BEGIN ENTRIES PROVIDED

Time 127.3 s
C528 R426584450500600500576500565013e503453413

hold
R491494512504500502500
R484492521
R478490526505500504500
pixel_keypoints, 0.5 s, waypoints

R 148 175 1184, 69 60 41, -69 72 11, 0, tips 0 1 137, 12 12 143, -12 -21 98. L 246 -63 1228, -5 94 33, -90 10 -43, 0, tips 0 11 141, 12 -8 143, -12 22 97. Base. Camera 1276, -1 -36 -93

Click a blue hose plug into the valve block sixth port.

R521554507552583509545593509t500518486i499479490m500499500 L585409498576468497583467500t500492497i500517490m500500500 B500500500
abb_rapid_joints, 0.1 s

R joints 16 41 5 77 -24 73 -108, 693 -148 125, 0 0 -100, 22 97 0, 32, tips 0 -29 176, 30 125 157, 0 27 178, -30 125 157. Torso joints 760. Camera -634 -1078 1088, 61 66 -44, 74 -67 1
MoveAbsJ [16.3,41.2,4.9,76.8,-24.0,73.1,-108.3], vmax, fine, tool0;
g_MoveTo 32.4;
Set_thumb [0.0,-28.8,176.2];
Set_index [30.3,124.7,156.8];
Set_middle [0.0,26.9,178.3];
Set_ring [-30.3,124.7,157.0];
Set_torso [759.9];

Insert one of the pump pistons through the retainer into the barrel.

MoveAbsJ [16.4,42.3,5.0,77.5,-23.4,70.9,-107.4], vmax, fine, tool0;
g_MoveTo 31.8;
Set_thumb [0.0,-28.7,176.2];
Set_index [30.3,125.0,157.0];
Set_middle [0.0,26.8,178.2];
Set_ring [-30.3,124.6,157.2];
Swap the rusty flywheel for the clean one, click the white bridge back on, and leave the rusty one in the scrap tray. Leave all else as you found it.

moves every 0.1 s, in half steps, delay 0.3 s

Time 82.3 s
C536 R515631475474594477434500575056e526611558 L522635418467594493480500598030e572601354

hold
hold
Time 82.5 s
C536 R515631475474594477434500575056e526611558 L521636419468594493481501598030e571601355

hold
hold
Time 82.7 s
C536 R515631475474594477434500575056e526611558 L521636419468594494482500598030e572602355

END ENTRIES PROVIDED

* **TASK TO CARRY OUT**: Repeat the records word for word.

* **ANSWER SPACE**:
Time 127.3 s
C528 R426584450500600500576500565013e503453413

hold
R491494512504500502500
R484492521
R478490526505500504500
pixel_keypoints, 0.5 s, waypoints

R 148 175 1184, 69 60 41, -69 72 11, 0, tips 0 1 137, 12 12 143, -12 -21 98. L 246 -63 1228, -5 94 33, -90 10 -43, 0, tips 0 11 141, 12 -8 143, -12 22 97. Base. Camera 1276, -1 -36 -93

Click a blue hose plug into the valve block sixth port.

R521554507552583509545593509t500518486i499479490m500499500 L585409498576468497583467500t500492497i500517490m500500500 B500500500
abb_rapid_joints, 0.1 s

R joints 16 41 5 77 -24 73 -108, 693 -148 125, 0 0 -100, 22 97 0, 32, tips 0 -29 176, 30 125 157, 0 27 178, -30 125 157. Torso joints 760. Camera -634 -1078 1088, 61 66 -44, 74 -67 1
MoveAbsJ [16.3,41.2,4.9,76.8,-24.0,73.1,-108.3], vmax, fine, tool0;
g_MoveTo 32.4;
Set_thumb [0.0,-28.8,176.2];
Set_index [30.3,124.7,156.8];
Set_middle [0.0,26.9,178.3];
Set_ring [-30.3,124.7,157.0];
Set_torso [759.9];

Insert one of the pump pistons through the retainer into the barrel.

MoveAbsJ [16.4,42.3,5.0,77.5,-23.4,70.9,-107.4], vmax, fine, tool0;
g_MoveTo 31.8;
Set_thumb [0.0,-28.7,176.2];
Set_index [30.3,125.0,157.0];
Set_middle [0.0,26.8,178.2];
Set_ring [-30.3,124.6,157.2];
Swap the rusty flywheel for the clean one, click the white bridge back on, and leave the rusty one in the scrap tray. Leave all else as you found it.

moves every 0.1 s, in half steps, delay 0.3 s

Time 82.3 s
C536 R515631475474594477434500575056e526611558 L522635418467594493480500598030e572601354

hold
hold
Time 82.5 s
C536 R515631475474594477434500575056e526611558 L521636419468594493481501598030e571601355

hold
hold
Time 82.7 s
C536 R515631475474594477434500575056e526611558 L521636419468594494482500598030e572602355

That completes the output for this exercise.